There was a breathtakingly beautiful BBC series on the Great Barrier Reef recently which my son pronounced himself almost too depressed to watch. ‘What’s the point?’ said Boy. ‘By the time I get to Australia to see it the whole bloody lot will have dissolved.’
The menace Boy was describing is ‘ocean acidification’. It’s no wonder he should find it worrying, for it has been assiduously promoted by environmentalists for more than a decade now as ‘global warming’s evil twin’. Last year, no fewer than 600 academic papers were published on the subject, so it must be serious, right?
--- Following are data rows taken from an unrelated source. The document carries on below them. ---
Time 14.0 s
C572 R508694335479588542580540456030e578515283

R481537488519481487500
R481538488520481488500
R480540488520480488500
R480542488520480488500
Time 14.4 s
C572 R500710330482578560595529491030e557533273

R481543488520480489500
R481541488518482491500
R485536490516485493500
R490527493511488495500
First referenced in a peer-reviewed study in Nature in 2003, it has since been endorsed by scientists from numerous learned institutions including the Royal Society, the National Oceanic and Atmospheric Administration and the IPCC. Even the great David Attenborough — presenter of the Great Barrier Reef series — has vouched for its authenticity: ‘If the temperature rises up by two degrees and the acidity by a measurable amount, lots of species of coral will die out. Quite what happens then is anybody’s guess. But it won’t be good.’
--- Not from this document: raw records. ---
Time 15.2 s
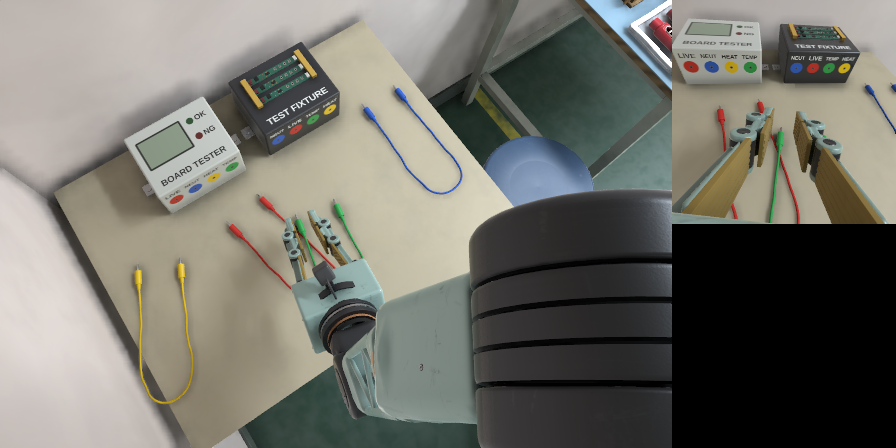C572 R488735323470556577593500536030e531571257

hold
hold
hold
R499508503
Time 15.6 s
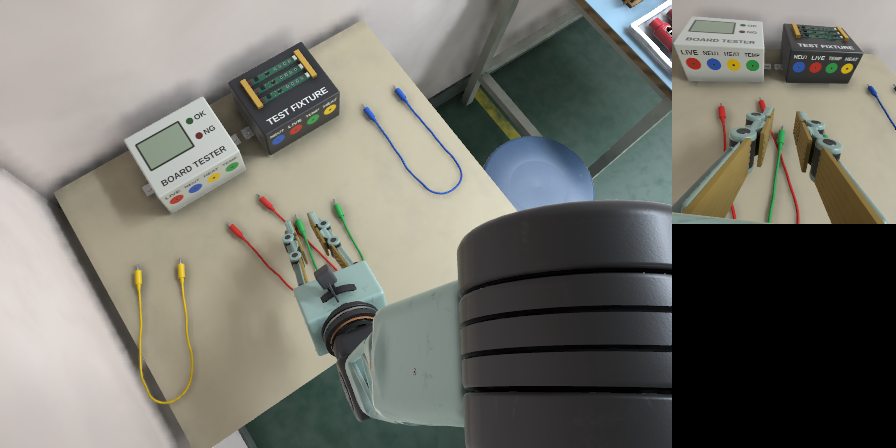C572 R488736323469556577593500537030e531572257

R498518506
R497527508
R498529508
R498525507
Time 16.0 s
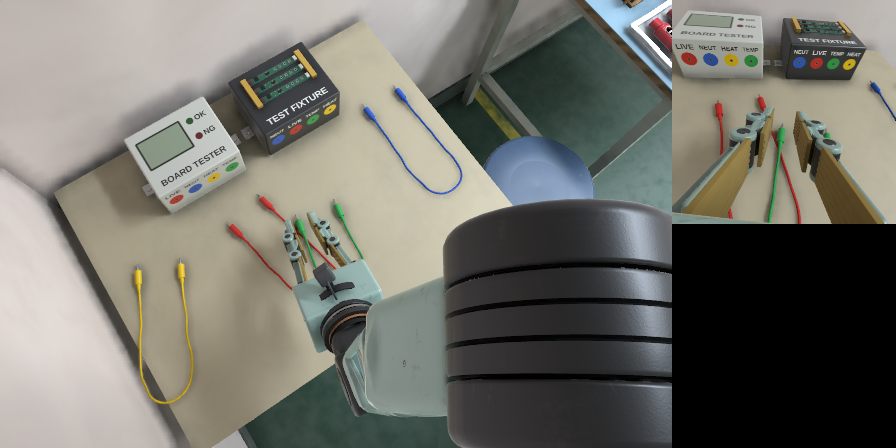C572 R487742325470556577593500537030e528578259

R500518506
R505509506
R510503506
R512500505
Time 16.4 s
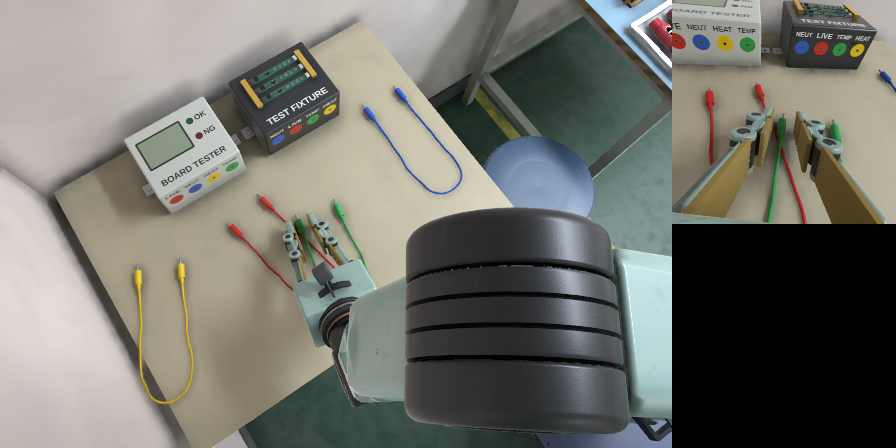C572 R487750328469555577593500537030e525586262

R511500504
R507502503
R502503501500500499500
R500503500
No indeed. Ocean acidification is the terrifying threat whereby all that man-made CO2 we’ve been pumping into the atmosphere may react with the sea to form a sort of giant acid bath. First it will kill off all the calcified marine life, such as shellfish, corals and plankton. Then it will destroy all the species that depend on it — causing an almighty mass extinction which will wipe out the fishing industry and turn our oceans into a barren zone of death.
Or so runs the scaremongering theory. The reality may be rather more prosaic. Ocean acidification — the evidence increasingly suggests — is a trivial, misleadingly named, and not remotely worrying phenomenon which has been hyped up beyond all measure for political, ideological and financial reasons.
Some of us have suspected this for some time. According to Patrick Moore, a co-founder of Greenpeace, long one of ocean acidification theory’s fiercest critics, the term is ‘just short of propaganda’. The pH of the world’s oceans ranges between 7.5 and 8.3 — well above the acid zone (which starts below ‘neutral’ pH7) — so more correctly it should be stated that the seas are becoming slightly less alkaline. ‘Acid’ was chosen, Moore believes, because it has ‘strong negative connotations for most people’.
Matt Ridley, too, has been scathing on the topic. In The Rational Optimist he wrote, ‘Ocean acidification looks suspiciously like a back-up plan by the environmental pressure groups in case the climate fails to warm.’ I agree. That’s why I like to call it the alarmists’ Siegfried Line — their last redoubt should it prove, as looks increasingly to be the case, that the man-made global warming theory is a busted flush.